End Notes: Letter from an Kleptophobic

Dear Ralph,

Although you did so subtly and in a manner that many readers may have missed, I congratulate you for drawing attention to the evil of kleptophobia.

The stereotypes of the thief are so imbedded in our culture, that it is virtually impossible for us to overcome their influence. I remember vividly the day I first asked myself why I was so fearful of thieves. Like so many others, my first inclination when I felt someone else’s hand in my pocket was to beat the hell out of him. How lacking in compassion! When my son was arrested for petty larceny, my consciousness was suddenly raised and I have since founded a group called Katholics Konquering Klepto-phobia (KKK).

Christianity, of course, has a lot to answer for in the treatment of thieves, and this despite the fact that it is clear that Our Lord loved to socialize with them. Indeed, he chose to die between two thieves. The one whom even bigots call the Good Thief went that very day to heaven. Of course, we are told that his sins were forgiven, but the fact that no stay in Purgatory was asked of him suggests that theft ranks very low on any list of sins. Do we read of any penitent prostitute or tax collector bypassing the seven story mountain? As with so many other things that have traditionally been disapproved, theft must now emerge from the shadows and be acknowledged as a special—dare I say superior?—way of living the Christian message.

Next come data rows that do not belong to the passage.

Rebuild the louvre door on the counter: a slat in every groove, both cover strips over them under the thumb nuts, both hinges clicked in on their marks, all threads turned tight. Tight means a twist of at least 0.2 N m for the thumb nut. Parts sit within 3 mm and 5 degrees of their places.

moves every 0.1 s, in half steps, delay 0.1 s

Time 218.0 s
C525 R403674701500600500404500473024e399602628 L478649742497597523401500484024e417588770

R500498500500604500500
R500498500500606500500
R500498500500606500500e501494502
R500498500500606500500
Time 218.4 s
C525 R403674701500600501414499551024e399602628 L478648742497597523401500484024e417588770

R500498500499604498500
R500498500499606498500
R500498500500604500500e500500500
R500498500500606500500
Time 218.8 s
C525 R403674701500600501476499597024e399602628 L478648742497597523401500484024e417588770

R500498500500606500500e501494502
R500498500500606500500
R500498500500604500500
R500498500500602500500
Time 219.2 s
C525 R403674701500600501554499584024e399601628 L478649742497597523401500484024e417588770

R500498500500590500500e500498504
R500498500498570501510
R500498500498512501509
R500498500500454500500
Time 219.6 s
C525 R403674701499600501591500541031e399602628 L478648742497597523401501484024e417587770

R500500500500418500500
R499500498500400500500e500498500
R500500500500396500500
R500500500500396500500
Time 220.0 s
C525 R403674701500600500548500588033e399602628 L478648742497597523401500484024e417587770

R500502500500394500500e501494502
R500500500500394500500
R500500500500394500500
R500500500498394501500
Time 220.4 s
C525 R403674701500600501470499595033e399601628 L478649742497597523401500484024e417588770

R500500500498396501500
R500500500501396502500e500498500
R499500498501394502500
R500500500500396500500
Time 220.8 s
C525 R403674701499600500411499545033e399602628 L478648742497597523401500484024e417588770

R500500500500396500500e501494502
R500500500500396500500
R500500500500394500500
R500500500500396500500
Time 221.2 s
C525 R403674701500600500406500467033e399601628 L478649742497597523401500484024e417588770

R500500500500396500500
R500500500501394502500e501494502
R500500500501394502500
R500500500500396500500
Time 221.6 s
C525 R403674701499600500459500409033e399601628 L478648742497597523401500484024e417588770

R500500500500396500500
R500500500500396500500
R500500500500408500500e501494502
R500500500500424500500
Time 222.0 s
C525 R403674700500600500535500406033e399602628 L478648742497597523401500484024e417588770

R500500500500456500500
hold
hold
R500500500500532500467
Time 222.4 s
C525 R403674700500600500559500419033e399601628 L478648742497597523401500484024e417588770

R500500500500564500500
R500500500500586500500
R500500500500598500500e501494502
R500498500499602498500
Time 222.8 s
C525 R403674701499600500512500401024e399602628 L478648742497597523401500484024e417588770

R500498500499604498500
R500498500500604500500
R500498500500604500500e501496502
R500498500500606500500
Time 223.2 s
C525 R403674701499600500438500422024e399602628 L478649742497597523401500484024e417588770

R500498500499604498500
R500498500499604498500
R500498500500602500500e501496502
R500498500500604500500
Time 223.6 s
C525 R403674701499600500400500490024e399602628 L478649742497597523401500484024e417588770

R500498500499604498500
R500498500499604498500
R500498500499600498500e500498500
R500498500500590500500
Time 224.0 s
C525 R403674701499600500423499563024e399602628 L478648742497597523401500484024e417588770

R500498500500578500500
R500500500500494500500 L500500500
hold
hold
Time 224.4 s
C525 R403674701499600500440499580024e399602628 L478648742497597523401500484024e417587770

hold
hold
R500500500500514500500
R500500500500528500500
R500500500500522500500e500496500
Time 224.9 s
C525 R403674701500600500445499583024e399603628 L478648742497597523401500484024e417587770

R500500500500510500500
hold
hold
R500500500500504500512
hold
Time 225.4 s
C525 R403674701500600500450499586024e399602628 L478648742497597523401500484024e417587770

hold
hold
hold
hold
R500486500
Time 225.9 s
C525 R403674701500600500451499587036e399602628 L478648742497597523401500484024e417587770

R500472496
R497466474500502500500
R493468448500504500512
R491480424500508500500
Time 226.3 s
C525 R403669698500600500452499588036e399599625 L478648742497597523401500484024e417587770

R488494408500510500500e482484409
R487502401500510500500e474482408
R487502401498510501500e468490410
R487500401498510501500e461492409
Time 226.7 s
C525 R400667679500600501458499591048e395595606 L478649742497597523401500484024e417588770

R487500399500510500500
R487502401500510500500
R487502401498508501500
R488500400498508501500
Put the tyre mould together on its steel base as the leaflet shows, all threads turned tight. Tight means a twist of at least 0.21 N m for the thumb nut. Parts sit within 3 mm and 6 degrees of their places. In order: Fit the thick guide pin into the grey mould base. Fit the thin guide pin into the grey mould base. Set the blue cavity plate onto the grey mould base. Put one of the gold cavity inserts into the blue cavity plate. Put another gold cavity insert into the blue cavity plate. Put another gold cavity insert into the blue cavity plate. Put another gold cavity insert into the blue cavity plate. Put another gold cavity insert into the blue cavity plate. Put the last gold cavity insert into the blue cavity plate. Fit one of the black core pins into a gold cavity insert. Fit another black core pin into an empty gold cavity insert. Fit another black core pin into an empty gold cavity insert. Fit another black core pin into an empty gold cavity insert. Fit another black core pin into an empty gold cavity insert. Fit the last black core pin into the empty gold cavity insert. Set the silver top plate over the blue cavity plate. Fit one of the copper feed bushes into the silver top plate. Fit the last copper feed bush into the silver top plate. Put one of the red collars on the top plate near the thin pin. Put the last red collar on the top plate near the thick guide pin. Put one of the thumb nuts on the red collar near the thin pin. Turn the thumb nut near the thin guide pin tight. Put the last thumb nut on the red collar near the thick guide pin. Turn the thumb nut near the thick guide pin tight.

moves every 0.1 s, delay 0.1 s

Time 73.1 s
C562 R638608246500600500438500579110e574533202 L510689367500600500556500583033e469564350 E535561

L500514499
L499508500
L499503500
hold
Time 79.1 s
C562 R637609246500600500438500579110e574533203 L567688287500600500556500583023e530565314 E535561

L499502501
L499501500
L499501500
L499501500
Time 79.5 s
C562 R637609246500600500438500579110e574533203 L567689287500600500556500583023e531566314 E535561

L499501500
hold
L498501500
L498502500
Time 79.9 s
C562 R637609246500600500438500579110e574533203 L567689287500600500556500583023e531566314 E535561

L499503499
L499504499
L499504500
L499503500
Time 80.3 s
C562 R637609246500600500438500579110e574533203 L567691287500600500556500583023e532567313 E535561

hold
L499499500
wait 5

Scholars have shown that theft is in large part an invention of Christian theology, and that negative attitudes toward it deepen during the industrial revolution when the moral sensibilities of so many were dulled by the greedy pursuit of money. The thief was rightly seen as a threat, but we can discern his prophetic role in drawing attention to the ravages of liberal capitalism.

By promoting devotion to St. Didimus, we hope to bring attention back to the benign attitude of Our Lord to thievery. How can we call ourselves Christians when we persecute and prosecute men and women whose only crime is that they are different from the rest of us?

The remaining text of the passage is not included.